While I understand you can meet all kinds of overly close friends at facilities like this, I’m sure your executives would rather spend their twilight years at home and not at a government sponsored detention facility.

Obsolescence: Make It Stop

You don’t have unlimited time. Putting an old OS on new hardware, however common, is one of the quickest ways to discover how good your PC supplier isn’t. While XP’s official life has been extended, unofficially top support and developer resources begin moving to the new platform once it starts shipping – leaving the marginal or outsourced talent behind.

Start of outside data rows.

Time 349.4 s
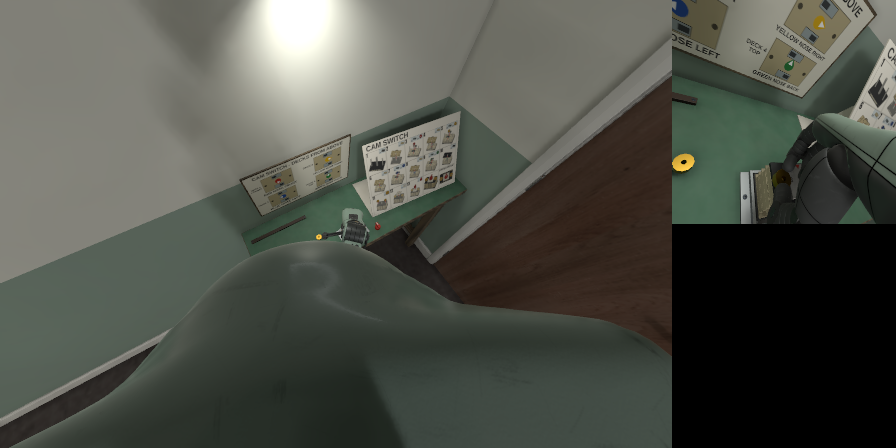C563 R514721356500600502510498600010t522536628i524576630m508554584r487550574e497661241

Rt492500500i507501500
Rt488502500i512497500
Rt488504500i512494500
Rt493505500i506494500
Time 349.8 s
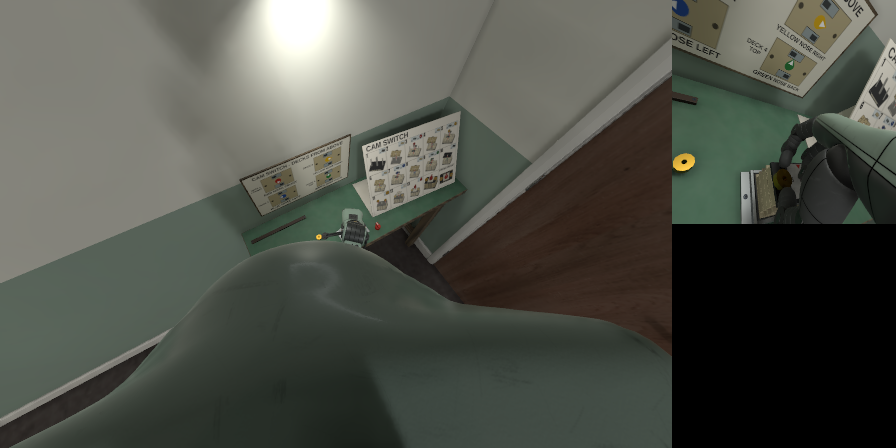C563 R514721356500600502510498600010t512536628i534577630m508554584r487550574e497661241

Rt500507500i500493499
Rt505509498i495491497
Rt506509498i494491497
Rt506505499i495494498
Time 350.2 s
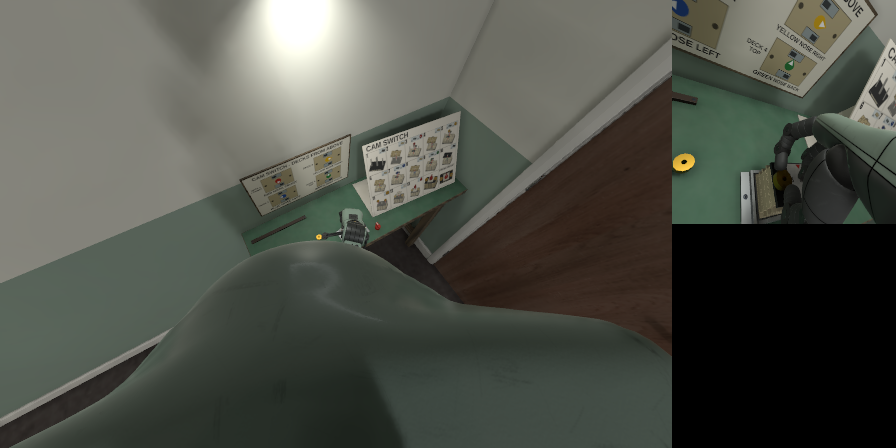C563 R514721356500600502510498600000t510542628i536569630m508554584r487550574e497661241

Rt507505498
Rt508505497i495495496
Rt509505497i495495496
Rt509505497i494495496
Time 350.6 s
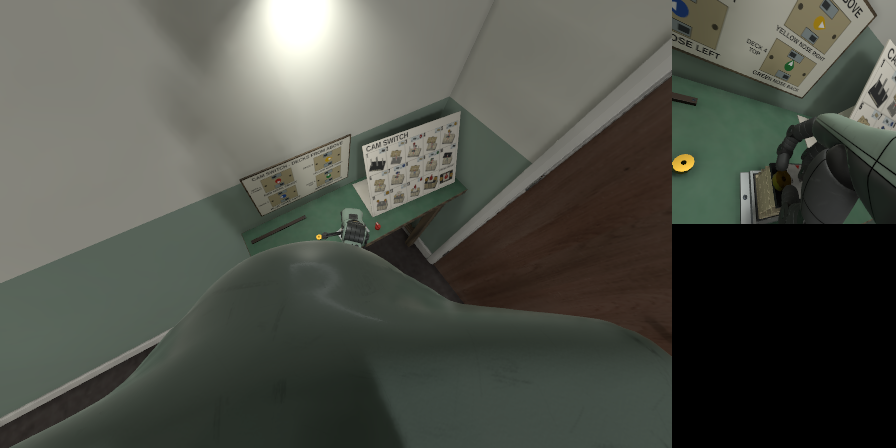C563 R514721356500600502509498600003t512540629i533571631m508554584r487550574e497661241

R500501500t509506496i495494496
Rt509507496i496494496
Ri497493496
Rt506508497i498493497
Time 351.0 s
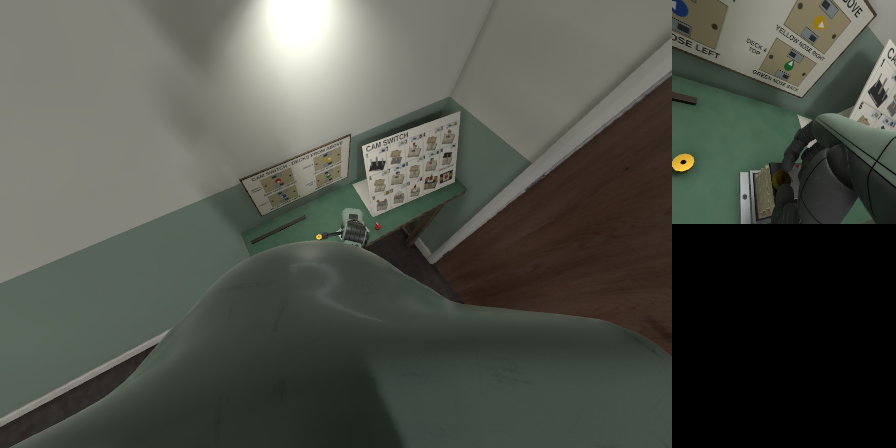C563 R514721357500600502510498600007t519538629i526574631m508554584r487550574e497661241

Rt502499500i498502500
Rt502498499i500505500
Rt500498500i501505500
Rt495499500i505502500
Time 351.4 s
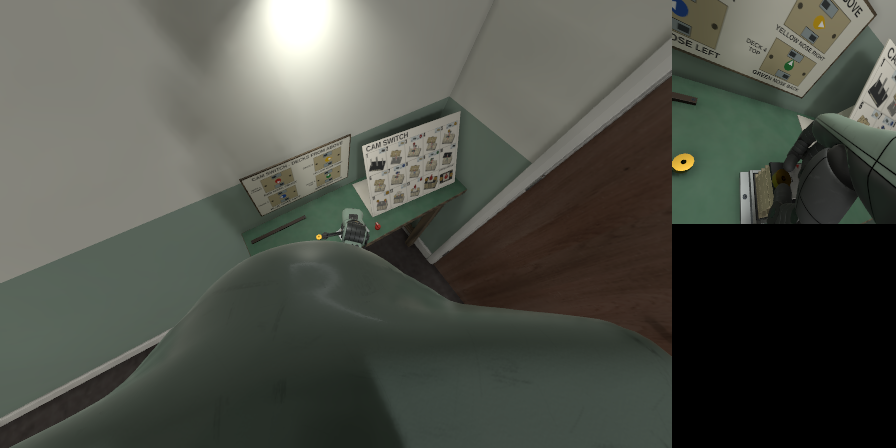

This means that, starting this month, support on XP will start to degrade over time. Getting things done efficiently on that platform will be increasingly difficult. Depending on how complex the environment is this could become painful in 12 months and very painful in 24, as the needed resources become less and less capable of dealing with complex support requests.

This isn’t just a question of Microsoft support. People like to work with the most up-to-date tools, and the best support people often get to vote on what platforms they will support. This extends downtime, results in cascading problems where one thing being fixed breaks something else. Ugly things can happen to support budgets and internal user satisfaction metrics. Not to mention pissing off influential executives.

Timing and Preparation

Unless you set a budget last year, you aren’t doing Vista this year. However, some folks are and you probably should be watching them closely for tips and to get a sense for how you will build justification for your own upgrade.

The next window, no pun intended, is in 2008. So you’d better be thinking about setting a budget this year to at least get those who are likely to be the most exposed on current generation hardware migrated to Vista during your best 2008 deployment period. You should also begin cycling in Vista as part of the hardware renewal cycle as soon as software qualification is done. And that should probably enter planning even sooner.

It would be wise to put some of your lead people on Vista immediately and pick up a book called Windows Vista Secrets for them to use as a reference so they can begin to get comfortable with the product and test compatibility with core internal apps. These lead users will become kind of an interoperability bellwether as to how well you can integrate Vista in your shop while much of the rest of the machines still run Windows XP.

Whether you actually move in 2007, 2008, or 2009, start your planning now and make sure you’re capable of responding intelligently with a plan when your executives ask for one. Because, chances are, given current trends, before the end of this year they probably will.